Maometto non amava i poeti

Fin dal 624, secondo anno dell’egira, sotto il bastone di Maometto, le tribù ebree e cristiane, originarie di Medina, furono espulse da questa città o massacrate perché “si erano rifiutate di credere all’inviato di Allah„.

A seguito dei dissensi con gli ebrei che non lo accettavano come nuovo profeta, la città di Gerusalemme che aveva inizialmente eretto in direzione spirituale (qiblah) verso la quale tutti i musulmani dovevano voltarsi per pregare, fu sostituita. Maometto prese la decisione politica di esigere che i suoi credenti prendano ormai la sua città natale, La Mecca, con la sua Kaaba, come orientamento di preghiera. Decisione che legittima immediatamente, l’11 febbraio 624, come una prescrizione divina, con versetti che gli “erano scesi„ per l’occasione.

Per soddisfare le necessità economiche ed operare all’espansione dell’islam, Maometto ed i suoi guerrieri adottano ed intensificano la pratica delle incursioni e razzie alle quali sono legate le tribù arabe dell’epoca. Questi attacchi gli permetteranno così di arricchire la sua Comunità e la sua persona, grazie ai bottini di guerra, e spingeranno numerose tribù e popolazioni vinte, prive dei loro beni e spaventate dallo spettro della carestia, così crudele in pieno deserto, ad allearsi a lui nelle sue ambizioni egemoniche allo stesso tempo convertendosi all’islam.

All’inizio, gli attacchi sono perpetrati contro le caravane in provenienza o a destinazione di La Mecca e, più tardi, saranno lanciate in territori più lontani. Maometto non è dunque soltanto al capo di una religione, ma è anche un leader politico e soprattutto un capo militare, grande guerriero, particolarmente selvaggio, crudele ed intollerante, che organizza ed ordina assassinii mirati e massacri, su vasta scala. Raccomanda e pratica la Jihad, “la guerra santa„, questa “lotta per e nella via di Allah„, vere spedizioni di conquista del bottino con eliminazioni fisiche “degli infedeli„.

I primi combattimenti intervennero soltanto sei mesi appena dopo che si sia installato a Medina, con attacchi sorpresa di caravane in provenienza dalla Siria ed in direzione di La Mecca. Attacchi mortali che effettua anche nel momento della tregua del mese di radjab durante il quale è vietato fare scorrere del sangue. Nel marzo 624, nella città di Badr, Maometto, alla capo di un reggimento di 300 combattenti, attacca e saccheggia una ricca caravana mecchese che ritorna da Damasco (1).

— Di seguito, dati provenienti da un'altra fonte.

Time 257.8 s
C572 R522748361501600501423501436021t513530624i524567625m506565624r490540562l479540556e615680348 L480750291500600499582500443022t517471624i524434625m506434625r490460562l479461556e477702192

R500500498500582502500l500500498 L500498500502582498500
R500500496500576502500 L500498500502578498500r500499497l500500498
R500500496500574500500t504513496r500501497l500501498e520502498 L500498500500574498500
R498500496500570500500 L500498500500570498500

Promette il paradiso ai suoi guerrieri che moriranno sul campo di battaglia, il combattimento che ne seguì fece molte morti. I musulmani uccisero un centinaio di avversari e persero quattordici combattenti che diventarono i primi martiri della Jihad. Ma al termine di questo combattimento, ottennero la loro prima vittoria riportando un importante bottino e fecero molti prigionieri. Immediatamente Maometto non esitò ad ordinare l’esecuzione immediata di tre prigionieri (Abou Jahl, Nadhr ibn Harith ed Oqba ibn Abi Mouayt) a causa di un vecchio rancore. Attraverso questi primi attacchi, sotto gli ordini del suo profeta, l’islam mostra il suo viso guerriero, intollerante e intransigente, che non perderà più nel corso della sua storia fino ai nostri giorni.